Każdego roku robię tonowe ilości pierników. Większość wędruje, jako prezenty. Część zostawiam do różnych kulinarnych potraw. Na słodko i wytrawnie. Przerabiam małe ciacha na różne smakołyki.
Jednymi z nich są makowo – piernikowe trufle. Idealne na małe przegryzienie słodkości. Namoczone w mleku roślinnym ciastka z różnymi dodatkami. To przepis pełen dowolności. Można dodawać masę makową, powidła śliwkowe, nalewkę wiśniową, kakao itd.
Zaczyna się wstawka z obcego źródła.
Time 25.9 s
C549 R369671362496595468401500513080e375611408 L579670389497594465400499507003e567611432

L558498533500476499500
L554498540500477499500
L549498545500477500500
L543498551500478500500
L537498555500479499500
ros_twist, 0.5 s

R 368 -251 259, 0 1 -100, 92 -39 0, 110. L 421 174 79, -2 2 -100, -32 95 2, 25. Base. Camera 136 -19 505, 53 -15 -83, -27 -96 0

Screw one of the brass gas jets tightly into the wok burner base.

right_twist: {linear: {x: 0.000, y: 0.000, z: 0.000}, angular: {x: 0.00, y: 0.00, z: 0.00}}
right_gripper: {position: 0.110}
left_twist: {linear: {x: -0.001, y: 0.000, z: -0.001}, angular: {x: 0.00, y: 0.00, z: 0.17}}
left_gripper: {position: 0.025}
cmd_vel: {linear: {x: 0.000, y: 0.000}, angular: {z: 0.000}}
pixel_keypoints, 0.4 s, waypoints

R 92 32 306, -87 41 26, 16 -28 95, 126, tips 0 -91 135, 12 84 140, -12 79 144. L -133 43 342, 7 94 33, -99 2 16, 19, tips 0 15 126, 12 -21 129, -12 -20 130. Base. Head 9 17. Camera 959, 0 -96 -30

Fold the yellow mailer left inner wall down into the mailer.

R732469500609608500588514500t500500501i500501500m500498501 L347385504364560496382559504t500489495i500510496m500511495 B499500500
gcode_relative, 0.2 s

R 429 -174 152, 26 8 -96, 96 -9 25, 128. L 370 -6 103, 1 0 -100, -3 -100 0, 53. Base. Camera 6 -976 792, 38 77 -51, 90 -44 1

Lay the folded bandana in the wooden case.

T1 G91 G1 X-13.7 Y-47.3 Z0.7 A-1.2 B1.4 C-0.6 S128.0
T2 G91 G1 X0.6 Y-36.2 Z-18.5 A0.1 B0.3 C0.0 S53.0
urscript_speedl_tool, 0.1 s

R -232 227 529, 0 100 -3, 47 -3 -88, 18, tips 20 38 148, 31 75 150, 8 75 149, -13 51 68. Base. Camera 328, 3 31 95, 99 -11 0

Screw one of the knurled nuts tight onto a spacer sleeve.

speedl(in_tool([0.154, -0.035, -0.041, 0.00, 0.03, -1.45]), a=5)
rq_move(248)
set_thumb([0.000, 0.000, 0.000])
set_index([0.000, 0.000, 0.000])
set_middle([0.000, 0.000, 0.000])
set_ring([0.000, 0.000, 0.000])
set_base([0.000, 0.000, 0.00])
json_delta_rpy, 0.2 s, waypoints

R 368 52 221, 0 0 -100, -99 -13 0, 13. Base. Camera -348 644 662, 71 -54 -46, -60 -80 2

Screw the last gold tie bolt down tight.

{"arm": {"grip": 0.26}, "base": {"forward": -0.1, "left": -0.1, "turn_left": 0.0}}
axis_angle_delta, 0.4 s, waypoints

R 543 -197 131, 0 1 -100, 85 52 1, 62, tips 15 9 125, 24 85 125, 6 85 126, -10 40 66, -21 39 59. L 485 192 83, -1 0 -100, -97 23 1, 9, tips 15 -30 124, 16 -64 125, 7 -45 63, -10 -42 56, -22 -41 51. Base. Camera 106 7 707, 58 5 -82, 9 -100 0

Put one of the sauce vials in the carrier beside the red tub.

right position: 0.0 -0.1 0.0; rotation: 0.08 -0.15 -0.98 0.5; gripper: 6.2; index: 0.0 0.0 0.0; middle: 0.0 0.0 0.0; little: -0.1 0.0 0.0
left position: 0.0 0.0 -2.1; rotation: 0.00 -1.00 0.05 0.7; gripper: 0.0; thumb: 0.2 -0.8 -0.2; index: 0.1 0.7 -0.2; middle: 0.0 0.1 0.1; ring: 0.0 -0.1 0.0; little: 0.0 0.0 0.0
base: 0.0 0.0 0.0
Koniecznie oblane czekoladą.
SKŁADNIKI:
Trufle:
– 30 – 40 średnich pierników
– dowolne mleko roślinne
– powidła śliwkowe
– 2 kieliszki dowolnej nalewki, (jeśli trufle dla dzieci to pomijamy)
– 1 łyżka kakao
– szklanka masy makowej
– 1 szklanka orzechów włoskich
Polewa:
– 1 szklanki dowolnego mleka roślinnego
– 200 g czekolady około 70%
– dowolny syrop do słodkości
– dowolne posypki
WYKONANIE:
Trufle:
– pierniki włożyć do miski i zalać mlekiem tak, by zostały przykryte. Odstawić aż zmiękną, ale nie będą się rozpadały, (jeśli są miękkie nie ma potrzeby). Odlać mleko i lekko odcisnąć płyn z pierników
– dodać masę makową, nalewkę, kakao i drobno posiekane orzechy. Jeśli masa jest zbyt sucha to dodawać powidła. Jeśli zbyt luźna to zmielić np. malakserem kilka pierników i dodać do masy. Odstawić na godzinę do lodówki
– formować trufle dowolnej wielkości
Polewa:
– mleko podgrzać aż zacznie parować. Wyłączyć grzanie i dodać połamaną czekoladę. Wymieszać do rozpuszczenia. Dodać syrop do smaku. Wymieszać
– zanurzać trufle w polewie i odstawić na papier do pieczenia. Można dowolnie udekorować. Przenieść w chłodne miejsce aż polewa stężeje
Bez znaczenia
A te pierniki to takie miękkie czy raczej twarde, w typie specoloos?